The increasing impotence of the Hapsburg family of Spanish king’s reached its climax in Philip’s son, Charles II. One has but to glance at the latter’s portrait, painted by Juan Carreño, to realise the physical and mental degeneracy that the family type has undergone. The type, as one sees it in Titian’s equestrian portrait of his great-great-grandfather, Charles I of Spain and V of Germany, is already abnormal. The grey eyes, for all their sternness and penetrating character, have a pathetic cast of melancholy; the under jaw protrudes like that of an ape. But the chin is massive, as indicative of force as of ferocity. In Philip II, as he appears in Titian’s portrait in the Prado, the face has lengthened; the eyes have lost their piercing gaze, and while no less melancholy, have an expression of deliberate cruelty. The coarseness of the lower part of the face is displayed in the exaggerated sensuality of the out-turned lower lip, beneath which is a tapering chin, that has a suggestion of blended weakness and petty doggedness.
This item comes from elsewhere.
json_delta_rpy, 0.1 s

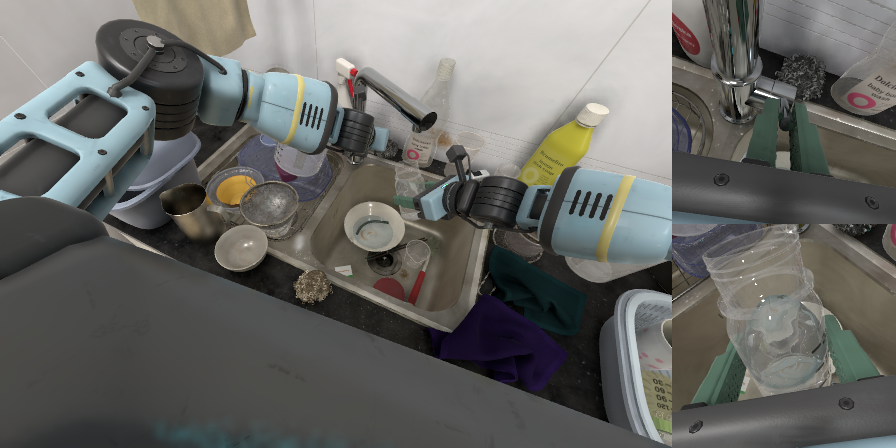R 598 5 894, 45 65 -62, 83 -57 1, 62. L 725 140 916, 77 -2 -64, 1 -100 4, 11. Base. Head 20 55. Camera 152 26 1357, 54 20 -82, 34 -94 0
In the equestrian portrait of Philip III, which is supposed to have been painted by Bartolomé Gonzáles and effectively retouched by Velasquez, the monarch’s head is carried a little back, a gesture which extenuates with probable intention the protrusion of the lower part. But the chin is feebly pointed, the under lip pendulous, while the eye suggests an empty vacuity, that is echoed in the mild fierceness of the upcurling moustache. It is a face vain, stupid and not a little commonplace. The last quality, at least, is absent, from the portraits of Philip IV. The face, especially when young, reflects the King’s intrinsic refinement; but its length has become exaggerated, the protruding under-lip and jaw are puffed and fleshy, weakly sensual, while the eyes are apathetic. The expression of the whole is of a nature nearly worn out, that can only be stirred to occasional alertness by the stimulant of trivial excitements. Finally, in Carreño’s portrait of Charles II, (p. 132) appears a total extinction of active faculties, soft sensuousness rather than sensuality, a settled look of apathy and the profound depression of a religious monomaniac.
Charles was scarcely four years old when the death of his father in 1665 made him king of a bankrupt country. It was the policy of the Queen Mother, whose regency was marked by political incompetence and personal amours, to keep her son as childish as possible. And, when he reached his majority at the age of fifteen and supplanted his mother’s influence by that of Don Juan of Austria, the latter also schemed to keep his master in a condition of mental darkness and dependence. Thus Charles was the victim alike of racial degeneracy and of thwarted development. Complete incapacity to govern himself or others was the natural result. He shunned the affairs of state, mildly supported the arts as far as the beggared state of the treasury would permit, and sank into a religious mania that found satisfaction in attending auto-da-fés and prostrating himself in acts of personal penance. Dying childless in 1700, he brought the Hapsburg line to an inglorious conclusion; and the succession passed to a branch of the Bourbon family.